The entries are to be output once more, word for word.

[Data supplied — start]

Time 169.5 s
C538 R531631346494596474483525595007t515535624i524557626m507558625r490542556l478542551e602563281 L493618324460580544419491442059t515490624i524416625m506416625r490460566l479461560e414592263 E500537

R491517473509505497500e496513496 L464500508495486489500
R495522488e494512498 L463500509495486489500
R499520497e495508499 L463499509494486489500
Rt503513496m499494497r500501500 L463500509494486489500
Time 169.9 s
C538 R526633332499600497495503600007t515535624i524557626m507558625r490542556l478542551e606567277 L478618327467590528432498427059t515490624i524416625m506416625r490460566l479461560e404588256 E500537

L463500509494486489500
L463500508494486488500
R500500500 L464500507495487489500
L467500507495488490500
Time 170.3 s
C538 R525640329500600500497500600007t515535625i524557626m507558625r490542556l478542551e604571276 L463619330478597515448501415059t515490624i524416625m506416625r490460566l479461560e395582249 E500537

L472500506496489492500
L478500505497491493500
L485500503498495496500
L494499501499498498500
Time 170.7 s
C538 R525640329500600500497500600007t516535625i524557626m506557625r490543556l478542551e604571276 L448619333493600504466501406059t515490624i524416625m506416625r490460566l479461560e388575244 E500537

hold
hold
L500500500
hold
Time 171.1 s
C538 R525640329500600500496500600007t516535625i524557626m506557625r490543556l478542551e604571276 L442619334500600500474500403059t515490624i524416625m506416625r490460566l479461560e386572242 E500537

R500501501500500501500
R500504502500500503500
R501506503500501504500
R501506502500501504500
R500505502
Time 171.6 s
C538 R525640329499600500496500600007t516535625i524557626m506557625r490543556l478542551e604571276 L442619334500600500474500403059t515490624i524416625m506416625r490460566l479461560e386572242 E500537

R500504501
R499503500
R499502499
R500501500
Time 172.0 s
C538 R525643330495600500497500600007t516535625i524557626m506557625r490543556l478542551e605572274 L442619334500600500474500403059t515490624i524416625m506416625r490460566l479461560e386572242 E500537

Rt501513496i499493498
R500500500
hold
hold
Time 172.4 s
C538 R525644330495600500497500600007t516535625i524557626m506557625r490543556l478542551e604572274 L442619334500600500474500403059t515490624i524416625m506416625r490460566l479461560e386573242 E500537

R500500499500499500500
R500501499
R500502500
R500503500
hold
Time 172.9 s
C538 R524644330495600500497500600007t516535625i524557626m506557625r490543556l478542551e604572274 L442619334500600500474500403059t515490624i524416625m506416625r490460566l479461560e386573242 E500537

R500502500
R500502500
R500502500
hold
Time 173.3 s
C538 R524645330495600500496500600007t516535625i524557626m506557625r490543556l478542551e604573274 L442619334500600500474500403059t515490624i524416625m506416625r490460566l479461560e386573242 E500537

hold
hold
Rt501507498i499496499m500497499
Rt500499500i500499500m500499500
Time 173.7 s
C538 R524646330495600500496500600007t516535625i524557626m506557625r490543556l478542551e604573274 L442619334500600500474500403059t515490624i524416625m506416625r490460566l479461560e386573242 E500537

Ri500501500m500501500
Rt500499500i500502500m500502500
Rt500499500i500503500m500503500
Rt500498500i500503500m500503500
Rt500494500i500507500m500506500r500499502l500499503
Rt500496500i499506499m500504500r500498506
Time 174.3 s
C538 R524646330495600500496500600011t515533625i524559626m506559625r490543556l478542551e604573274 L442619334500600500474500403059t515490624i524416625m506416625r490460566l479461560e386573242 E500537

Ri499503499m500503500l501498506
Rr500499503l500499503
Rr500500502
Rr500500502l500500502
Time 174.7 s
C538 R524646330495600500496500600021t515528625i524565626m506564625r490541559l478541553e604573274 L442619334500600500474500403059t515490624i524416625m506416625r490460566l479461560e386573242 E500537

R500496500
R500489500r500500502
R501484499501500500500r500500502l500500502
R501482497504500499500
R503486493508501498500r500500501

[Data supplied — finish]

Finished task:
Time 169.5 s
C538 R531631346494596474483525595007t515535624i524557626m507558625r490542556l478542551e602563281 L493618324460580544419491442059t515490624i524416625m506416625r490460566l479461560e414592263 E500537

R491517473509505497500e496513496 L464500508495486489500
R495522488e494512498 L463500509495486489500
R499520497e495508499 L463499509494486489500
Rt503513496m499494497r500501500 L463500509494486489500
Time 169.9 s
C538 R526633332499600497495503600007t515535624i524557626m507558625r490542556l478542551e606567277 L478618327467590528432498427059t515490624i524416625m506416625r490460566l479461560e404588256 E500537

L463500509494486489500
L463500508494486488500
R500500500 L464500507495487489500
L467500507495488490500
Time 170.3 s
C538 R525640329500600500497500600007t515535625i524557626m507558625r490542556l478542551e604571276 L463619330478597515448501415059t515490624i524416625m506416625r490460566l479461560e395582249 E500537

L472500506496489492500
L478500505497491493500
L485500503498495496500
L494499501499498498500
Time 170.7 s
C538 R525640329500600500497500600007t516535625i524557626m506557625r490543556l478542551e604571276 L448619333493600504466501406059t515490624i524416625m506416625r490460566l479461560e388575244 E500537

hold
hold
L500500500
hold
Time 171.1 s
C538 R525640329500600500496500600007t516535625i524557626m506557625r490543556l478542551e604571276 L442619334500600500474500403059t515490624i524416625m506416625r490460566l479461560e386572242 E500537

R500501501500500501500
R500504502500500503500
R501506503500501504500
R501506502500501504500
R500505502
Time 171.6 s
C538 R525640329499600500496500600007t516535625i524557626m506557625r490543556l478542551e604571276 L442619334500600500474500403059t515490624i524416625m506416625r490460566l479461560e386572242 E500537

R500504501
R499503500
R499502499
R500501500
Time 172.0 s
C538 R525643330495600500497500600007t516535625i524557626m506557625r490543556l478542551e605572274 L442619334500600500474500403059t515490624i524416625m506416625r490460566l479461560e386572242 E500537

Rt501513496i499493498
R500500500
hold
hold
Time 172.4 s
C538 R525644330495600500497500600007t516535625i524557626m506557625r490543556l478542551e604572274 L442619334500600500474500403059t515490624i524416625m506416625r490460566l479461560e386573242 E500537

R500500499500499500500
R500501499
R500502500
R500503500
hold
Time 172.9 s
C538 R524644330495600500497500600007t516535625i524557626m506557625r490543556l478542551e604572274 L442619334500600500474500403059t515490624i524416625m506416625r490460566l479461560e386573242 E500537

R500502500
R500502500
R500502500
hold
Time 173.3 s
C538 R524645330495600500496500600007t516535625i524557626m506557625r490543556l478542551e604573274 L442619334500600500474500403059t515490624i524416625m506416625r490460566l479461560e386573242 E500537

hold
hold
Rt501507498i499496499m500497499
Rt500499500i500499500m500499500
Time 173.7 s
C538 R524646330495600500496500600007t516535625i524557626m506557625r490543556l478542551e604573274 L442619334500600500474500403059t515490624i524416625m506416625r490460566l479461560e386573242 E500537

Ri500501500m500501500
Rt500499500i500502500m500502500
Rt500499500i500503500m500503500
Rt500498500i500503500m500503500
Rt500494500i500507500m500506500r500499502l500499503
Rt500496500i499506499m500504500r500498506
Time 174.3 s
C538 R524646330495600500496500600011t515533625i524559626m506559625r490543556l478542551e604573274 L442619334500600500474500403059t515490624i524416625m506416625r490460566l479461560e386573242 E500537

Ri499503499m500503500l501498506
Rr500499503l500499503
Rr500500502
Rr500500502l500500502
Time 174.7 s
C538 R524646330495600500496500600021t515528625i524565626m506564625r490541559l478541553e604573274 L442619334500600500474500403059t515490624i524416625m506416625r490460566l479461560e386573242 E500537

R500496500
R500489500r500500502
R501484499501500500500r500500502l500500502
R501482497504500499500
R503486493508501498500r500500501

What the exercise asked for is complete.